Eleições 2026
TRE-AL multa TDL em R$ 53 mil e considera pesquisa irregular
Justiça Eleitoral concluiu que instituto não comprovou a contratação nem o pagamento do levantamento registrado
O Tribunal Regional Eleitoral de Alagoas (TRE-AL) julgou parcialmente procedente a representação ajuizada pelo MDB de Alagoas e declarou irregular o registro da pesquisa eleitoral nº AL-04608/2026, realizada pelo Grupo de Pesquisa São Judas Tadeu Ltda. (TDL Pesquisa).
Na decisão, o juiz auxiliar da propaganda, desembargador eleitoral Leo Dennisson Bezerra de Almeida, determinou que o levantamento seja considerado, para efeitos legais, como uma pesquisa não registrada, proibiu novas divulgações dos resultados pelo instituto e aplicou multa de R$ 53.205, valor correspondente ao mínimo previsto na legislação eleitoral.
A ação foi proposta pelo MDB, que inicialmente questionou aspectos técnicos da pesquisa, como a ponderação da renda dos entrevistados, a fonte dos dados do IBGE utilizada e a delimitação geográfica da amostra. No decorrer do processo, porém, a empresa R B Dantas Ltda., indicada no registro oficial como contratante e responsável pelo pagamento da pesquisa, negou ter encomendado o levantamento, autorizado a emissão da nota fiscal ou realizado qualquer pagamento.
Na sentença, o magistrado afastou os questionamentos relacionados à metodologia da pesquisa, por entender que eles não eram suficientes para invalidar o levantamento. O Ministério Público Eleitoral também manifestou entendimento de que esses pontos, isoladamente, não justificavam a procedência da ação.

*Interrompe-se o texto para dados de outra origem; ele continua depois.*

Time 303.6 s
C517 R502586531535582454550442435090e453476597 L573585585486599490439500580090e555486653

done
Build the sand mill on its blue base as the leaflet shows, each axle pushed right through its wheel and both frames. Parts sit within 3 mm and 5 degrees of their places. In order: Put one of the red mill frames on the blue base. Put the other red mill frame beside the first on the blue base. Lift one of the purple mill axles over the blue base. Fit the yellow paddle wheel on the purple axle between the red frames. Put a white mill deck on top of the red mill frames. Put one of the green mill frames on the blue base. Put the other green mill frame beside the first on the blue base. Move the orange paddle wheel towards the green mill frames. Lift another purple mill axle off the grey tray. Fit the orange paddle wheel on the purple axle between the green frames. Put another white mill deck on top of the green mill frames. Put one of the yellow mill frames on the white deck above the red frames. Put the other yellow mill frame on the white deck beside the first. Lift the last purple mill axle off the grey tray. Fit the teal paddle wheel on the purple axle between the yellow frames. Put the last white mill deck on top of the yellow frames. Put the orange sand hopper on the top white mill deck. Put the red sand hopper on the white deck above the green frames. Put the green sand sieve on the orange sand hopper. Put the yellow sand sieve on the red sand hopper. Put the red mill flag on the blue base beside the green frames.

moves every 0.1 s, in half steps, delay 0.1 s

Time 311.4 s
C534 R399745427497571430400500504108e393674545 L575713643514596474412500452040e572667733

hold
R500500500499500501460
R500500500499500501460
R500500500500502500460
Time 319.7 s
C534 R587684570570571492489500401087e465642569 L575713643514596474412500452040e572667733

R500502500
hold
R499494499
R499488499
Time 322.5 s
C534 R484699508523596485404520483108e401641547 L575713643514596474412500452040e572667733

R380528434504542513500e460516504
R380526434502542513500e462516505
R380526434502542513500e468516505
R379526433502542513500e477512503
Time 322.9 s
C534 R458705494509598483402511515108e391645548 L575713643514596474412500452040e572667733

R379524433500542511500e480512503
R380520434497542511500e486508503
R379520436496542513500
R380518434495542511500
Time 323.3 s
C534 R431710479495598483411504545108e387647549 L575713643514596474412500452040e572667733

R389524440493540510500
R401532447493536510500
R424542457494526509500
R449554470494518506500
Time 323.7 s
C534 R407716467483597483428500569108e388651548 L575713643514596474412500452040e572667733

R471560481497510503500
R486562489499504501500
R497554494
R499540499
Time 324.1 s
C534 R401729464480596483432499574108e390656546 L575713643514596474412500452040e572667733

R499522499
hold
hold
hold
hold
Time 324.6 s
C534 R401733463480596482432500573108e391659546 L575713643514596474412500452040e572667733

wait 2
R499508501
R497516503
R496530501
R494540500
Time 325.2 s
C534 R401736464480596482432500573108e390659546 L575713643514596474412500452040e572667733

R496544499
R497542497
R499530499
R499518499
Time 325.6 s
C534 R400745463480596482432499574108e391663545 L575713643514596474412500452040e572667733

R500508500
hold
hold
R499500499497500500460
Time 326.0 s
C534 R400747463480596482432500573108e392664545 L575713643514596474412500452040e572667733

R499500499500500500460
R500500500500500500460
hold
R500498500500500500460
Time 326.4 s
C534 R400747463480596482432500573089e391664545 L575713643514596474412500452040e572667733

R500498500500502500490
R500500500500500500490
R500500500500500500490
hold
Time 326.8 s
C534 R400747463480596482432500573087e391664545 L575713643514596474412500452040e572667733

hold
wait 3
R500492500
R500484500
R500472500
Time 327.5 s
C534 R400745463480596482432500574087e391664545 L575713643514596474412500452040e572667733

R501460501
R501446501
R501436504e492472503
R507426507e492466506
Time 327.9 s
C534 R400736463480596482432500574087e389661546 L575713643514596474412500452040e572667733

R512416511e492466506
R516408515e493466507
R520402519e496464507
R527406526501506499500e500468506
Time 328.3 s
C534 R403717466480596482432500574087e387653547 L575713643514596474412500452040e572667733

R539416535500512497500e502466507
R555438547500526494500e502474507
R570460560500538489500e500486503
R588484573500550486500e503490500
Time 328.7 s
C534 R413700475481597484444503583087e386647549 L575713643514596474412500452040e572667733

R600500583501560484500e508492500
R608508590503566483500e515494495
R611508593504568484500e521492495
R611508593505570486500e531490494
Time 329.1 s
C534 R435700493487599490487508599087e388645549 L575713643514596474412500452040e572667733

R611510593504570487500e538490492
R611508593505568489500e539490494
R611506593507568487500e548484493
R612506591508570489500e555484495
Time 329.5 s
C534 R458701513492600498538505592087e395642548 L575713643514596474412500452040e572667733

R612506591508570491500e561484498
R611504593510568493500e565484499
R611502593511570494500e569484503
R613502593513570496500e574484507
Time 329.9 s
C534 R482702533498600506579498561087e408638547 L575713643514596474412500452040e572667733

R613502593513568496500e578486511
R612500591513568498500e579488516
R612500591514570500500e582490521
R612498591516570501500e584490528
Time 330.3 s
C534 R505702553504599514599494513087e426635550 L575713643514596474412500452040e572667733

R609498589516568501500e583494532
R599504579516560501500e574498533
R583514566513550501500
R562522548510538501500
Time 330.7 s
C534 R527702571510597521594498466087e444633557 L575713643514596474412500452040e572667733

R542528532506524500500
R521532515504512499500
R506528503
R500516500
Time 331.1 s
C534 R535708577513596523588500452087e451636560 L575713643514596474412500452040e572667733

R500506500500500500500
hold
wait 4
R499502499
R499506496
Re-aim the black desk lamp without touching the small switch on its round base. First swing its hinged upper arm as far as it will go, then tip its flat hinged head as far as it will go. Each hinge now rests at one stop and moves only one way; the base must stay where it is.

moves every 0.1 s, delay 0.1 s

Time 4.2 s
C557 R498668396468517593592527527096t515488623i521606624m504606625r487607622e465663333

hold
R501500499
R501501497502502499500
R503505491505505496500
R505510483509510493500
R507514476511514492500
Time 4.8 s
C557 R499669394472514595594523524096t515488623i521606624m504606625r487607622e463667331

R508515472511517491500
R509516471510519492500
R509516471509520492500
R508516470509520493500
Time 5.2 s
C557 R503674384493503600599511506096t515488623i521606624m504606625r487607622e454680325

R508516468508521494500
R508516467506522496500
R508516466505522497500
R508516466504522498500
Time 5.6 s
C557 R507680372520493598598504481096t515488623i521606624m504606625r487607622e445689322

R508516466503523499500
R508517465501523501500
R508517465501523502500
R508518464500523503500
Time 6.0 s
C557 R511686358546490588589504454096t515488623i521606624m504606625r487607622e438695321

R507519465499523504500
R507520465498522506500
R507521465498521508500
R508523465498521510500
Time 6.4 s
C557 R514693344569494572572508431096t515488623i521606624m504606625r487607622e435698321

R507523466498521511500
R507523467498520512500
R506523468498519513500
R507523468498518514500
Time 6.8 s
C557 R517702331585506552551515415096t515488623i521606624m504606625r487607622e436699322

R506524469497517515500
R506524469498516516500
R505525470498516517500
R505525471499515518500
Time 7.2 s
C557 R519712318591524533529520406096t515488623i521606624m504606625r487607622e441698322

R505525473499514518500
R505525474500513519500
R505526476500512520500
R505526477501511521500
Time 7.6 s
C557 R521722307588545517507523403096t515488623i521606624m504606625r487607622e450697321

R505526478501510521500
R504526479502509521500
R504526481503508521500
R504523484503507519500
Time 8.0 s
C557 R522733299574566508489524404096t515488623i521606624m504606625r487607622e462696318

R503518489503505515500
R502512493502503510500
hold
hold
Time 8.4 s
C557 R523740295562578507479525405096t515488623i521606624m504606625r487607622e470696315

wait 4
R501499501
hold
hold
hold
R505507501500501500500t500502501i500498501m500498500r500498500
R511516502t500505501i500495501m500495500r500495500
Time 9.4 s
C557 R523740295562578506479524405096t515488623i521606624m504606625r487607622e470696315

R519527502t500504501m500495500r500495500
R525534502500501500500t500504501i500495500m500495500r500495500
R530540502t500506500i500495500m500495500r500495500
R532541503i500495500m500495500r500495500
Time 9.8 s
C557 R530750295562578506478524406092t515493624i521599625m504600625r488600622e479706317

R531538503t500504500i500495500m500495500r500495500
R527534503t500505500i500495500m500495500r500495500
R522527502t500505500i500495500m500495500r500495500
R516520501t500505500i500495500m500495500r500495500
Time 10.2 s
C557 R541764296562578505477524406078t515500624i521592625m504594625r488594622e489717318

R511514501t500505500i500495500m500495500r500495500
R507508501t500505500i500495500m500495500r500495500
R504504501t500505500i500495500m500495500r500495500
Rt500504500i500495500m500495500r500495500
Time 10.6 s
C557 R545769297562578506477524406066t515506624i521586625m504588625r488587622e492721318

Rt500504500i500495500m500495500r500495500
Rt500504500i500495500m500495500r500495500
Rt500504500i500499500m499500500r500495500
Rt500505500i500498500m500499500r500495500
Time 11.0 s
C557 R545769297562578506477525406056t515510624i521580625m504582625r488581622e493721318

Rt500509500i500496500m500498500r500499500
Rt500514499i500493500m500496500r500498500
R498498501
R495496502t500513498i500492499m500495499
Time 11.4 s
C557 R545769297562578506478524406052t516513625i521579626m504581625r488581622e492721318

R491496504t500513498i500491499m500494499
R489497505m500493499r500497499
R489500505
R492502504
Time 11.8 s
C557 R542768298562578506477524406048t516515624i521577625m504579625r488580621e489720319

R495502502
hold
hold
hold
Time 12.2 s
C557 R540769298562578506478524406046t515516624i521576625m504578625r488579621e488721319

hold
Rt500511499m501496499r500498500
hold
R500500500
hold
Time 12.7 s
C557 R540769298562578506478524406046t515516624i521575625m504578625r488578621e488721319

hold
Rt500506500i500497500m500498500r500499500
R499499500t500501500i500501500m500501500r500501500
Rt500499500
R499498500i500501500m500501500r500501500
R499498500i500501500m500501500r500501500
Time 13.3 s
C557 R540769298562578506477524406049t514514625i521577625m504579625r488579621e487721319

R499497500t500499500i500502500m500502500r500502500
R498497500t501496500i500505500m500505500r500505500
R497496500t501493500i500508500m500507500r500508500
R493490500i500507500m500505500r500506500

Segundo a decisão, o instituto não conseguiu comprovar documentalmente que a empresa registrada na Justiça Eleitoral contratou e pagou pela pesquisa. Embora tenha alegado posteriormente que assumiria os custos com recursos próprios, a Justiça entendeu que essa alteração não corrige as informações originalmente registradas no sistema PesqEle.
Para o juiz, a ausência de contrato específico, autorização para emissão da nota fiscal e comprovante de pagamento compromete a transparência exigida pela legislação eleitoral e impede a fiscalização sobre o financiamento da pesquisa. A decisão ressalta que não houve declaração de fraude penal nem conclusão sobre eventual dolo ou falsidade documental, mas reconheceu irregularidade suficiente para invalidar o registro.
Além da multa e da proibição de novas divulgações do levantamento pela TDL Pesquisa, o magistrado determinou o envio de cópia dos autos ao Ministério Público Eleitoral para que o órgão avalie a adoção das medidas cabíveis em relação à contratação, ao financiamento da pesquisa e à emissão da Nota Fiscal de Serviço Eletrônica nº 68.